Une lettre ouverte a ainsi été envoyée, dès octobre 2008, aux parlementaires à ce sujet.

La loi portant engagement national pour l’environnement

Ce projet de loi, déposé au Sénat le 12 janvier 2009, s’inscrit dans le prolongement de la loi de programmation relative à la mise en oeuvre du Grenelle de l’environnement, dite « Grenelle I », qui a déterminé les objectifs de l’État dans le domaine environnemental.
La dynamique de concertation avec les acteurs de la société civile a été répliquée.

Au travers de ses 104 articles répartis en sept titres, il traduit en obligations, interdictions ou permissions les principes précédemment affirmés dans la loi de programmation.

En matière de bâtiments et d’urbanisme (titre I), le projet de loi entend améliorer la performance énergétique des bâtiments. Il modifie également le code de l’urbanisme afin de le rendre davantage compatible avec les initiatives en faveur de la production d’énergie renouvelable et d’adapter les documents d’urbanisme aux objectifs environnementaux.

En matière de transports (titre II), le projet de loi porte sur des mesures en faveur du développement des transports collectifs urbains et périurbains, les péages autoroutiers et entend favoriser le développement des modes alternatifs à la route pour le transport de marchandises.

Concernant l’énergie et le climat (titre III), le projet de loi entend favoriser la réduction de la consommation énergétique et la prévention des émissions de gaz à effet de serre ainsi que le développement des énergies renouvelables.

Afin de préserver la biodiversité (titre IV) le projet de loi comprend des dispositions relatives à l’agriculture, à la protection des espèces et des habitats ainsi qu’à l’assainissement et aux réserves en eau.

Afin de garantir la santé et de mieux gérer les déchets, le projet de loi comprend des dispositions relatives aux nuisances lumineuses ou sonores et renforce la responsabilité des producteurs de déchets.

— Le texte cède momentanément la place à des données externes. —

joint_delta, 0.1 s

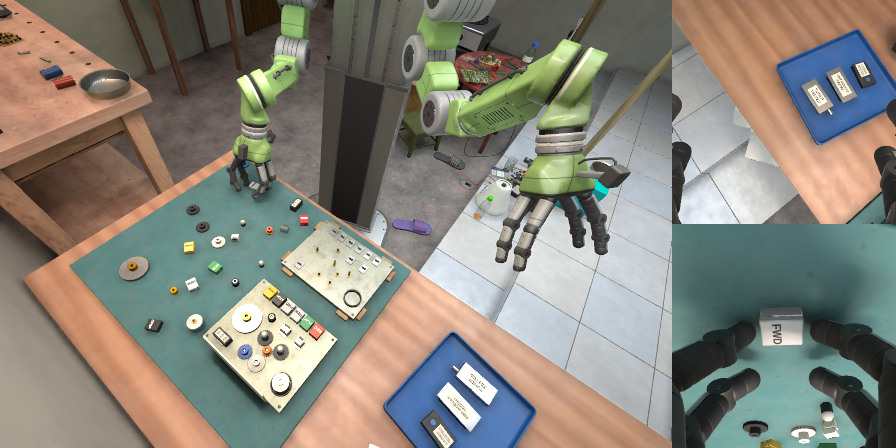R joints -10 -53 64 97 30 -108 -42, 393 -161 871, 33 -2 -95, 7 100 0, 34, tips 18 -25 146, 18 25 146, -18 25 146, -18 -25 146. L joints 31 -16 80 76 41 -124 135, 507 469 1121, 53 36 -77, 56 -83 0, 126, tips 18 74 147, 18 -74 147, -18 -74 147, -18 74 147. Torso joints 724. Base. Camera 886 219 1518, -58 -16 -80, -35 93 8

Enfin, le projet de loi (titre VI) renforce la responsabilité des entreprises vis-à-vis de leurs obligations en matière environnementale et développe l’information des consommateurs-citoyens à travers notamment la rénovation des enquêtes publiques. Il comprend également une disposition spécifique à certains personnels de l’aéroport de Nantes (titre VII).

Grenelle 2 et précarité énergétique

Le projet de loi de la deuxième loi « grenelle » s’intéressait (un peu) à la précarité énergétique en proposant l’éligibilité des « programmes de réduction de la consommation énergétique des ménages les plus défavorisés » aux certificats d’économies d’énergie (CEE). Mais dans le même texte la loi limitait également l’accès à ces CEE pour les collectivités locales, réduisant ainsi les opérateurs concernés. La loi est en cours de discussion…

A la suite de la lettre ouverte envoyée par les acteurs de l’habitat, de l’énergie et du social membres du réseau RAPPEL, un groupe de travail « précarité énergétique » a été constitué. Il s’agissait, pour l’ensemble des acteurs impliqués sur le sujet, de leur première occasion de travailler de manière concertée dans un cadre officiel. Ce groupe, qui s’est réuni 3 fois entre septembre et décembre 2009, était chargé de remettre un rapport contenant un plan d’action et une série de mesures pour juguler la précarité énergétique en France.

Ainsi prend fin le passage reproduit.